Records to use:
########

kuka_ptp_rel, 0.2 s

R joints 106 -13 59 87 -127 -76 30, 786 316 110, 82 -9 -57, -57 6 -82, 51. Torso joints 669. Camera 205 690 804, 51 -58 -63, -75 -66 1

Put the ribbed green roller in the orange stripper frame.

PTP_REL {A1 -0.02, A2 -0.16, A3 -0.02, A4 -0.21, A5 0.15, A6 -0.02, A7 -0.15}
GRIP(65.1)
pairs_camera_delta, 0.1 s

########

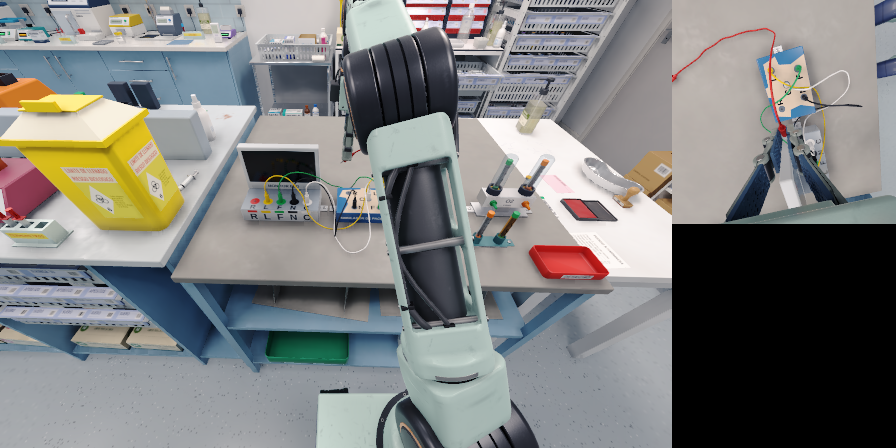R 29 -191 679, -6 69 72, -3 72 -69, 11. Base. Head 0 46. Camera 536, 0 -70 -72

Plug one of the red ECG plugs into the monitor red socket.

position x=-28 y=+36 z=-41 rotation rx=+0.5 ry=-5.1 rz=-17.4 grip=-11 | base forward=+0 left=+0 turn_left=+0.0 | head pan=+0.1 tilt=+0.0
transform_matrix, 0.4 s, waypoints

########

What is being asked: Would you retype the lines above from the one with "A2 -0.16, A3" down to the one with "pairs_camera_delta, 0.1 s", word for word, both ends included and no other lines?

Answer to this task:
PTP_REL {A1 -0.02, A2 -0.16, A3 -0.02, A4 -0.21, A5 0.15, A6 -0.02, A7 -0.15}
GRIP(65.1)
pairs_camera_delta, 0.1 s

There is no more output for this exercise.